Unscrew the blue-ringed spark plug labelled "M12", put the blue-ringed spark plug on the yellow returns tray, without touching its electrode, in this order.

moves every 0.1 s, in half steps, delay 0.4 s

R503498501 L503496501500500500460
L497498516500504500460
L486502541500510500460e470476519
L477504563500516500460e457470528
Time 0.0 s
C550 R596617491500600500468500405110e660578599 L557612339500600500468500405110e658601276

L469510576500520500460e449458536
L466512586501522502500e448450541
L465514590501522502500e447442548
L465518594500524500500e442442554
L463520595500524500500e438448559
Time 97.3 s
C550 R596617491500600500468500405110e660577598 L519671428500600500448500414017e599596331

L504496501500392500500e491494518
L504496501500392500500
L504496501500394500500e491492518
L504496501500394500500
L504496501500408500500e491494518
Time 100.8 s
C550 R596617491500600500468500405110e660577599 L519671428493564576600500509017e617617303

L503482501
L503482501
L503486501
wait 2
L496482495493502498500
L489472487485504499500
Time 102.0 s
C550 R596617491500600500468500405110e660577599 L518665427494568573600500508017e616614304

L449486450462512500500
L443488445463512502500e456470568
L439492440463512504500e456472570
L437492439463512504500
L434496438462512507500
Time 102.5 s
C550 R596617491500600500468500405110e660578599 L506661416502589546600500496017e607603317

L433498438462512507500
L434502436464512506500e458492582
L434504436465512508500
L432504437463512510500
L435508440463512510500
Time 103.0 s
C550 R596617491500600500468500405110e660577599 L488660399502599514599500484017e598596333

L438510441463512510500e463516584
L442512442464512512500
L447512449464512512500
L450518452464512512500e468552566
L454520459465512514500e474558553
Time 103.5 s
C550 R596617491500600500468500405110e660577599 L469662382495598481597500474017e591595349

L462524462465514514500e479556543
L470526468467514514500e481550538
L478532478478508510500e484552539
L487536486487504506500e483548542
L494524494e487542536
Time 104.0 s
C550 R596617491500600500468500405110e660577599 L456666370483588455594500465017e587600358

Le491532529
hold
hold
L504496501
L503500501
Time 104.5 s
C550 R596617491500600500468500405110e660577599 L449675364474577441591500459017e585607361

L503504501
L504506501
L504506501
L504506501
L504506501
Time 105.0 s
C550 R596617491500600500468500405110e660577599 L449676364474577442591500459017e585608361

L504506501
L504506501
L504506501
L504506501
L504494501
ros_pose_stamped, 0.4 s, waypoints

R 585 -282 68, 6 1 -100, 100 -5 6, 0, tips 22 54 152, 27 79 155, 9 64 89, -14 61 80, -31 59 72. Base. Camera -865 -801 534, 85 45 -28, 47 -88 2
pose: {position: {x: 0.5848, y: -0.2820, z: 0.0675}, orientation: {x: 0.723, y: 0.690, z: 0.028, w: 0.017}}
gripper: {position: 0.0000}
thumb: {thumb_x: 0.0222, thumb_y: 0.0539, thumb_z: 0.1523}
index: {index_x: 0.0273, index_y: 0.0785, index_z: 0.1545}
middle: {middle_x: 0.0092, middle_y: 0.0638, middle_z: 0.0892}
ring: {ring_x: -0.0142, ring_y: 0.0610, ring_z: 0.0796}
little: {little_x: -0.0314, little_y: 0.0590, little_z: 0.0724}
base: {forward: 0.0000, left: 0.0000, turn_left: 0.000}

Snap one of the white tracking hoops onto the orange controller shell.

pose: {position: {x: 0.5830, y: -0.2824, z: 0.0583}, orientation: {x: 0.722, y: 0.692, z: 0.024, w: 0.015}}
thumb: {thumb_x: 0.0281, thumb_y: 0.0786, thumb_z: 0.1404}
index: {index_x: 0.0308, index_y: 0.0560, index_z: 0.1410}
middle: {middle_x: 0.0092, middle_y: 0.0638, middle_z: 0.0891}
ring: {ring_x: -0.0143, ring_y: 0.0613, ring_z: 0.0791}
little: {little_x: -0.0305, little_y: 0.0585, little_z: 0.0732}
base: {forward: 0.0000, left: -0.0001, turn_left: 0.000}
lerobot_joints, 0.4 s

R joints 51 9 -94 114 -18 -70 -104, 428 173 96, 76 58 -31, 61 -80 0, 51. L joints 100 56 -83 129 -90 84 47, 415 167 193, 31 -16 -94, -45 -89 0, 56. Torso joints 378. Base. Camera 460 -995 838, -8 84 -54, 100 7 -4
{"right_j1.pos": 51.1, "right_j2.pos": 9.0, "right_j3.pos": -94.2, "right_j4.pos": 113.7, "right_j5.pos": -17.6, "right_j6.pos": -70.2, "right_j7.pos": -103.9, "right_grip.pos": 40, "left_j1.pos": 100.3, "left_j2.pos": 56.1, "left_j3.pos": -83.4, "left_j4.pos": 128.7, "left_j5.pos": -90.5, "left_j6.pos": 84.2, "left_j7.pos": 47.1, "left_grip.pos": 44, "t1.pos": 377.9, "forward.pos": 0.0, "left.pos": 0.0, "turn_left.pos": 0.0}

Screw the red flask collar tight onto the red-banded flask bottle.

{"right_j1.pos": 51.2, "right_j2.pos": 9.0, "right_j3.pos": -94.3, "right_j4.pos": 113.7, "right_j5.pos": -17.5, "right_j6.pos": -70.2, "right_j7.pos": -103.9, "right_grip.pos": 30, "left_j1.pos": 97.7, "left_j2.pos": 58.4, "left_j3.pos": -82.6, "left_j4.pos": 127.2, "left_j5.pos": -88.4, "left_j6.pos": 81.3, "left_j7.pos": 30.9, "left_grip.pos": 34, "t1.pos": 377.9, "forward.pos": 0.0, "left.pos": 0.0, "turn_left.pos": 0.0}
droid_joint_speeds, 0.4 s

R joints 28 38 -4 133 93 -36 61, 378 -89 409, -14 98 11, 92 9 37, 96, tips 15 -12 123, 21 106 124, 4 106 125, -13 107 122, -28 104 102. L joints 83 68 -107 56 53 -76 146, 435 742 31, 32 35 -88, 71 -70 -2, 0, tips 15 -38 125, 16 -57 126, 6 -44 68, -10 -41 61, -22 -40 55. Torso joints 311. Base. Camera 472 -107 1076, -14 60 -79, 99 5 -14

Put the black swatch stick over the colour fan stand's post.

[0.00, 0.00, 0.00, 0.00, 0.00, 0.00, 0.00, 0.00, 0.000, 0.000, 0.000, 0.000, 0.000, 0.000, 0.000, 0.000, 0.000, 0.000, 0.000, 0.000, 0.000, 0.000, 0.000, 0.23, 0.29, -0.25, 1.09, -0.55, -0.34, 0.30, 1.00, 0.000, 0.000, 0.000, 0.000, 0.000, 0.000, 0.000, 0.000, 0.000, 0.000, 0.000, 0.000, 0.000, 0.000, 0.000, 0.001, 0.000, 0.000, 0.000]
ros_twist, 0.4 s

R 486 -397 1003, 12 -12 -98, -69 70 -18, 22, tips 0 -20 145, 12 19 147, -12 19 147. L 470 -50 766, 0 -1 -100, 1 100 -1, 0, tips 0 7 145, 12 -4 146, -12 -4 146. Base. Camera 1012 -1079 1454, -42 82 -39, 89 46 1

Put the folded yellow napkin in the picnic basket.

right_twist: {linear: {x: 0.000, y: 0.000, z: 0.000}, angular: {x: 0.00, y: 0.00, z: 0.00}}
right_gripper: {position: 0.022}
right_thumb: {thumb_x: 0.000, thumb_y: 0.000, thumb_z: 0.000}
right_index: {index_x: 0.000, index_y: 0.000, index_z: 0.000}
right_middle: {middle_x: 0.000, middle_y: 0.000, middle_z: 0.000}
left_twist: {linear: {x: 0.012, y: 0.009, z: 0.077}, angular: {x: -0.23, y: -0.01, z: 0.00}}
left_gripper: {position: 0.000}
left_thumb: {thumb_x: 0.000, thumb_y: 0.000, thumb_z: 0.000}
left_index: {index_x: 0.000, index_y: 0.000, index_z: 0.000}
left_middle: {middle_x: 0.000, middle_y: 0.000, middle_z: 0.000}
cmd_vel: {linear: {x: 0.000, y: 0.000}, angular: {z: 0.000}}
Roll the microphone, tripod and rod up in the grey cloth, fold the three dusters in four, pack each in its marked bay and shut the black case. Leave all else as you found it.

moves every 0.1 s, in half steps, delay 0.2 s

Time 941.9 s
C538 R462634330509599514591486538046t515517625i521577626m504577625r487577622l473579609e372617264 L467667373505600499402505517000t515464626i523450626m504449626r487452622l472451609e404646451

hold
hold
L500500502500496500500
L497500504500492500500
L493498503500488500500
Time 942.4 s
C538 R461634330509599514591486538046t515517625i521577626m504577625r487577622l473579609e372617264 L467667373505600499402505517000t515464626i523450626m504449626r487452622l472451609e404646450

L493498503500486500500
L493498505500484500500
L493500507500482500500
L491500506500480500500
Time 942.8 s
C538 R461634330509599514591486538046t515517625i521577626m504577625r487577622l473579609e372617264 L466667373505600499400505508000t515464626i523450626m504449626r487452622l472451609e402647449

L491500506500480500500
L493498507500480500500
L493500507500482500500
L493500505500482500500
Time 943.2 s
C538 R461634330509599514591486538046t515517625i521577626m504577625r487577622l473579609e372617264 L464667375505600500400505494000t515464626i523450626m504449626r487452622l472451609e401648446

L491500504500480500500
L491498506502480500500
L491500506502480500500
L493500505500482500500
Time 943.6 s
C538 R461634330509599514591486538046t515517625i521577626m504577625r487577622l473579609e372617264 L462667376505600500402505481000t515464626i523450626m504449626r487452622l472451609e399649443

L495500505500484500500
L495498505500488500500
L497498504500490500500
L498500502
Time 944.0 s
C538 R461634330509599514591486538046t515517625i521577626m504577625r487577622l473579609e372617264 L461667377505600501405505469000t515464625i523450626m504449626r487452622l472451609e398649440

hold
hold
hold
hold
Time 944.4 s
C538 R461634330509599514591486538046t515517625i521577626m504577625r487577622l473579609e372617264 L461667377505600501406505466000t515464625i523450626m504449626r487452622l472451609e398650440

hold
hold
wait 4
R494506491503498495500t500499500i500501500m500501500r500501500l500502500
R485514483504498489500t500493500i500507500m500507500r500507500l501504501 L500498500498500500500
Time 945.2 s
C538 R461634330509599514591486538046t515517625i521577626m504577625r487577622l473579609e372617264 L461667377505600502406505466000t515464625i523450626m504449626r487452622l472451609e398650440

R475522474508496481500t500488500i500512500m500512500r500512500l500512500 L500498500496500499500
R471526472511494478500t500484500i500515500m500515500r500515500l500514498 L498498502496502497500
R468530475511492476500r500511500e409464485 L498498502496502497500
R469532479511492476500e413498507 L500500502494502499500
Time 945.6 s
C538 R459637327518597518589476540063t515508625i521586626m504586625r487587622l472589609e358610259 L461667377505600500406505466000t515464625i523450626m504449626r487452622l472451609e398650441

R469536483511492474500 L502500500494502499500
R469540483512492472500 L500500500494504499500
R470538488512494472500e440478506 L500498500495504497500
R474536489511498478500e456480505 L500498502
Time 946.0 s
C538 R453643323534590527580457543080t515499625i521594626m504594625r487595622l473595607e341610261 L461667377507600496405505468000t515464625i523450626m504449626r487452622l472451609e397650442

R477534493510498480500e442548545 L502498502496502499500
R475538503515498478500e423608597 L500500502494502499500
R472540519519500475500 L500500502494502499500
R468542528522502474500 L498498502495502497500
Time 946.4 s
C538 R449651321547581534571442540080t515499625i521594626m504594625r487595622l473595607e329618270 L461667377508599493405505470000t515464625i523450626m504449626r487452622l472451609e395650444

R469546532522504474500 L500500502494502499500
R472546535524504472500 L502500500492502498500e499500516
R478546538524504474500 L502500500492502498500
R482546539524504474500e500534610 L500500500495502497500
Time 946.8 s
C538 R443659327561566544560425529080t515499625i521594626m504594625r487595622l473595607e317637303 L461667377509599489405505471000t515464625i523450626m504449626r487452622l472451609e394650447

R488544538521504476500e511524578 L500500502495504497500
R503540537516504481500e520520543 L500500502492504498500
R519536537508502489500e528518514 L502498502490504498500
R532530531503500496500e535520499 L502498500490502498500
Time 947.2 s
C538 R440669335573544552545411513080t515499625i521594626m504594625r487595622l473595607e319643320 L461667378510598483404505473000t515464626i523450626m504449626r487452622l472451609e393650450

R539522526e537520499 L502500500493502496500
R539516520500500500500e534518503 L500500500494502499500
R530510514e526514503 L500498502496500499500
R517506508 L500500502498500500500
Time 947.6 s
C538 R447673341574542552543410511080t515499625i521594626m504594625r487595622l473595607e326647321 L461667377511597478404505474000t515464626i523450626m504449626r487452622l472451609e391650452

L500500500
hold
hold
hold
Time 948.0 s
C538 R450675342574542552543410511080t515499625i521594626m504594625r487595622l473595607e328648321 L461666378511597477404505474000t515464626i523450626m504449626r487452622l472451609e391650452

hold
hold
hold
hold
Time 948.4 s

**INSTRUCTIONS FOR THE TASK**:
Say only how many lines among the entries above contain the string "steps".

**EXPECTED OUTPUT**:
2